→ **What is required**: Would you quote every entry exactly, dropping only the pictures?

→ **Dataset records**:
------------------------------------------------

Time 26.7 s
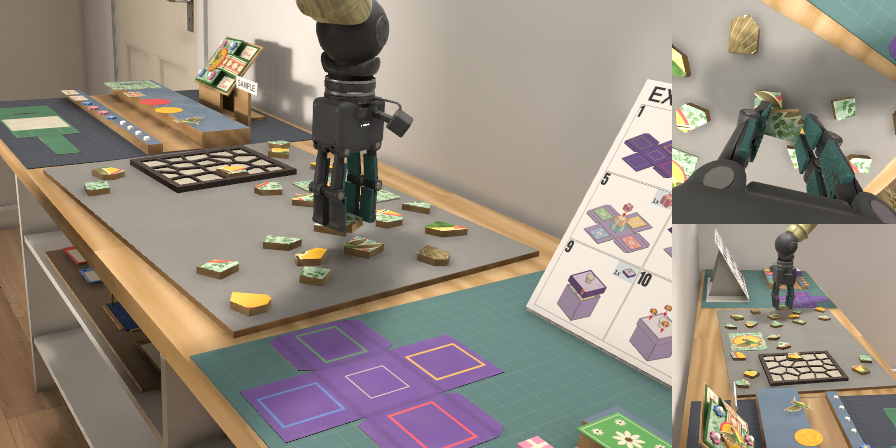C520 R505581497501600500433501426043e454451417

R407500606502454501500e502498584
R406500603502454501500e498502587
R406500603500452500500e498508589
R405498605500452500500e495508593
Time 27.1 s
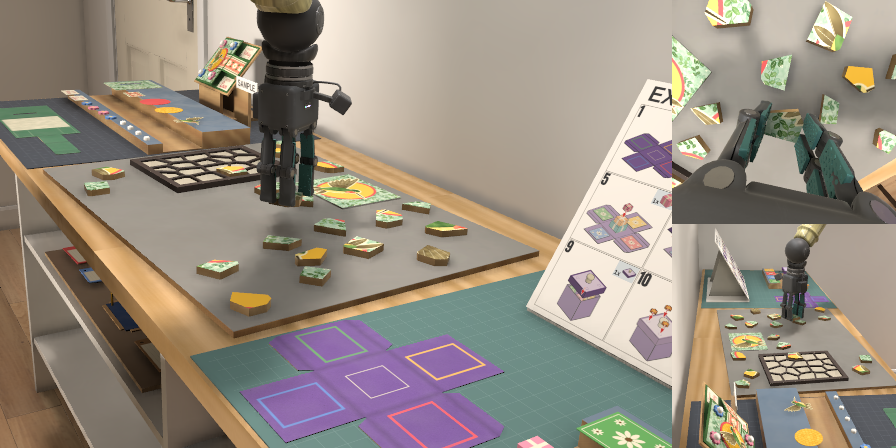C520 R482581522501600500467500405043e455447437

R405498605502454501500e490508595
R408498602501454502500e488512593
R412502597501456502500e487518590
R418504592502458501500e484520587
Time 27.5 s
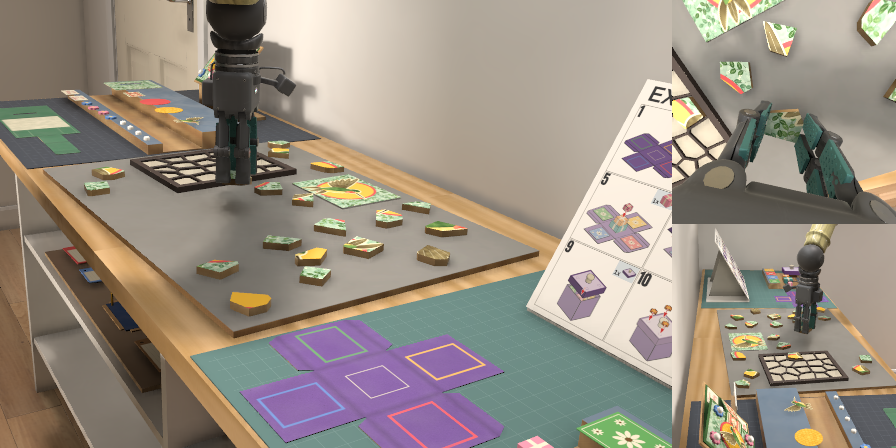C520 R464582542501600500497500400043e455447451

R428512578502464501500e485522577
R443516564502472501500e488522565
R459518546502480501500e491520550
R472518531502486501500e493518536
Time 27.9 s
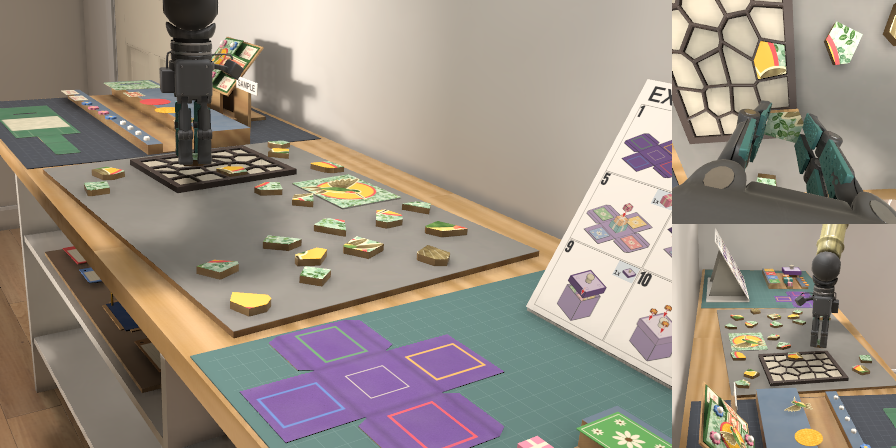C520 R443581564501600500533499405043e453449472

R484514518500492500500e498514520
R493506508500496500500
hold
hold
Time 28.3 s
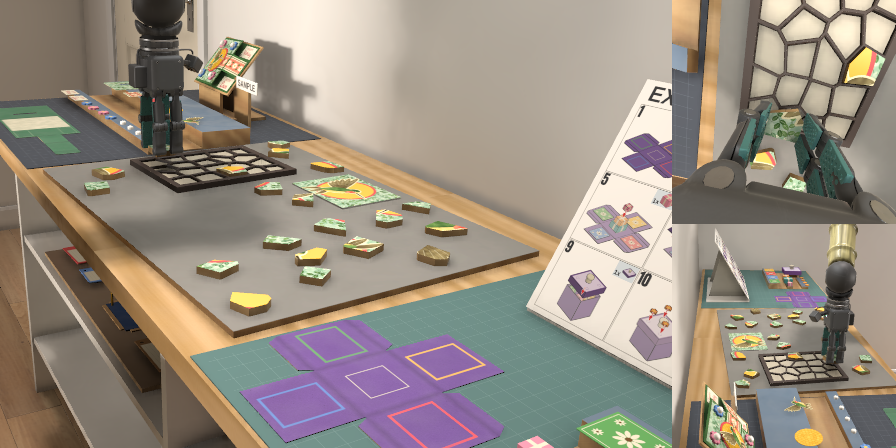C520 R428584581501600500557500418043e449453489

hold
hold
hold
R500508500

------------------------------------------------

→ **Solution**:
Time 26.7 s
C520 R505581497501600500433501426043e454451417

R407500606502454501500e502498584
R406500603502454501500e498502587
R406500603500452500500e498508589
R405498605500452500500e495508593
Time 27.1 s
C520 R482581522501600500467500405043e455447437

R405498605502454501500e490508595
R408498602501454502500e488512593
R412502597501456502500e487518590
R418504592502458501500e484520587
Time 27.5 s
C520 R464582542501600500497500400043e455447451

R428512578502464501500e485522577
R443516564502472501500e488522565
R459518546502480501500e491520550
R472518531502486501500e493518536
Time 27.9 s
C520 R443581564501600500533499405043e453449472

R484514518500492500500e498514520
R493506508500496500500
hold
hold
Time 28.3 s
C520 R428584581501600500557500418043e449453489

hold
hold
hold
R500508500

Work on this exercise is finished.